As mentioned, all of the presented articles in the field of improving the economic efficiency of natural gas liquefaction processes have been based on two overall approaches: optimization of individual LNG processes, and design and optimization of integrated processes. According to the studies, constructing an integrated NGL/LNG unit has more advantages than constructing two individual NGL and LNG units. But what has not been evaluated is the added value resulting from adding an LNG production part to an existing NGL plant. This paper investigated the effect of this integration without applying any structural changes in the current units by examining the earned profit. Another highlighted part of this investigation is concerned with the selection of design variables. Inlet gas pressure of the LNG production part and especially operating pressure of demethanizer column are variables that their optimal values in the integration processes are barely determined.

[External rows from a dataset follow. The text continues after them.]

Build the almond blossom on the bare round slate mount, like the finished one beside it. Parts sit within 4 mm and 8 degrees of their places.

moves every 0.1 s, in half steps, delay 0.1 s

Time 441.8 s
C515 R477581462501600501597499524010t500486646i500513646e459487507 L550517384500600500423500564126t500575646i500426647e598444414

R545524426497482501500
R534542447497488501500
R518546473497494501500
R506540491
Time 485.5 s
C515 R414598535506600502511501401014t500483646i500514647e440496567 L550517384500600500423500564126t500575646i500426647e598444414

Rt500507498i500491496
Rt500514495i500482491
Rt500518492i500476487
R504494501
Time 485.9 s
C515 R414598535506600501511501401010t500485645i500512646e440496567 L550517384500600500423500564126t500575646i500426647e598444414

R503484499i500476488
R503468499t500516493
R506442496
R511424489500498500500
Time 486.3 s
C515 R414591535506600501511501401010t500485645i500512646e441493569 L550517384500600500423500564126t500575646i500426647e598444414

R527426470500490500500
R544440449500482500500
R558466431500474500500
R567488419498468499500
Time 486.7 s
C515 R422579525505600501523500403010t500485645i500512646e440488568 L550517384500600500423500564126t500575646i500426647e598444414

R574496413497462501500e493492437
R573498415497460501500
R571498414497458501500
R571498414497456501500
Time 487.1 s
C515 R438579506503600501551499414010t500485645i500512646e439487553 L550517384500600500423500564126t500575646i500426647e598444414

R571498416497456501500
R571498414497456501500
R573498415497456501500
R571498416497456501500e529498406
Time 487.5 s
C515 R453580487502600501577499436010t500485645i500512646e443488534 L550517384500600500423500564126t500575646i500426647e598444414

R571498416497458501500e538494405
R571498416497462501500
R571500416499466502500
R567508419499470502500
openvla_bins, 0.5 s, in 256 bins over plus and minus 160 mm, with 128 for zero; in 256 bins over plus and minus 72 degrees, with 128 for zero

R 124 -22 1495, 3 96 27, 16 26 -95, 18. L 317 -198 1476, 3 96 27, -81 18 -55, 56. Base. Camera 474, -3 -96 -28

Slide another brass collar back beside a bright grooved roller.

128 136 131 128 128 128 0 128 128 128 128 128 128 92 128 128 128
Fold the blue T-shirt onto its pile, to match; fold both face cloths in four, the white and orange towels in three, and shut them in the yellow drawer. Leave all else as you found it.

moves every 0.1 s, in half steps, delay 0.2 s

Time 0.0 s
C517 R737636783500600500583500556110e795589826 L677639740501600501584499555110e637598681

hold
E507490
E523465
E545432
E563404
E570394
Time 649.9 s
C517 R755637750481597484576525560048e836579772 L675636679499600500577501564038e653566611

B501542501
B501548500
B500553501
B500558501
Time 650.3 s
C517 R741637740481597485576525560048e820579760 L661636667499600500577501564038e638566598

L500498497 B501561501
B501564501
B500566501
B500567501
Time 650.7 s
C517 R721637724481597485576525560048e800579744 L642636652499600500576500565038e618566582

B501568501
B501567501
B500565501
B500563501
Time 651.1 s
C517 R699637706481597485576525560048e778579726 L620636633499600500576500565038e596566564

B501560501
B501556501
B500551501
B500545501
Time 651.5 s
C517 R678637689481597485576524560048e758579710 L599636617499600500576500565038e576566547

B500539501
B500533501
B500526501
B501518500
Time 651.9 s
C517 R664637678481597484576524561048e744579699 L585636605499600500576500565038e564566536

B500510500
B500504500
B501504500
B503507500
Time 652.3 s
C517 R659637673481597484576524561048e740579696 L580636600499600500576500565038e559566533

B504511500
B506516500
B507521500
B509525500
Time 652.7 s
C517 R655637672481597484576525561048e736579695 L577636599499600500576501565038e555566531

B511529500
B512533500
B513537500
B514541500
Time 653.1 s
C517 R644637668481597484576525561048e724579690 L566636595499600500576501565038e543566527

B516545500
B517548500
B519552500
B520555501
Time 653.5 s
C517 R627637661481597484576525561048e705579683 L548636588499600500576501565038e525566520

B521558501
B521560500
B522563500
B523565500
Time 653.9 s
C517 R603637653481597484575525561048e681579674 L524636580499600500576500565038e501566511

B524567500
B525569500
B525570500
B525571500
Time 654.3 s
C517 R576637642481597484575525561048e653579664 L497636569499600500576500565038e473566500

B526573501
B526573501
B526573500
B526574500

And finally in this article, a surrogate model based on D-optimal approach was used for optimization and full recognition of the process. It should be noted, the reasons of simultaneous studying of the four-member set of NGL plant (dehydration, propane gas refrigeration, ethane recovery and NGL fractionation units) are their impact on hydrocarbons recovery and energy consumption.

2 Process description

The integrated process is based on the adding LNG production part to the existing NGL plant. As can be seen in Figure 1, the existing plant contains four main units which include dehydration, propane refrigeration, ethane recovery and NGL fractionation (solid lines). However, due to the low operating temperature and existence of the same equipment between this plant and the liquefaction natural gas process, adding an LNG production part is proposed. Figure 1 indicates the block flow diagram of the integrated plant without any structural changes. More details about the process are given in the next sections. Black, blue, pink and green lines in Figures 2 and 3 indicate streams related to NG, propane, MR, and water, respectively.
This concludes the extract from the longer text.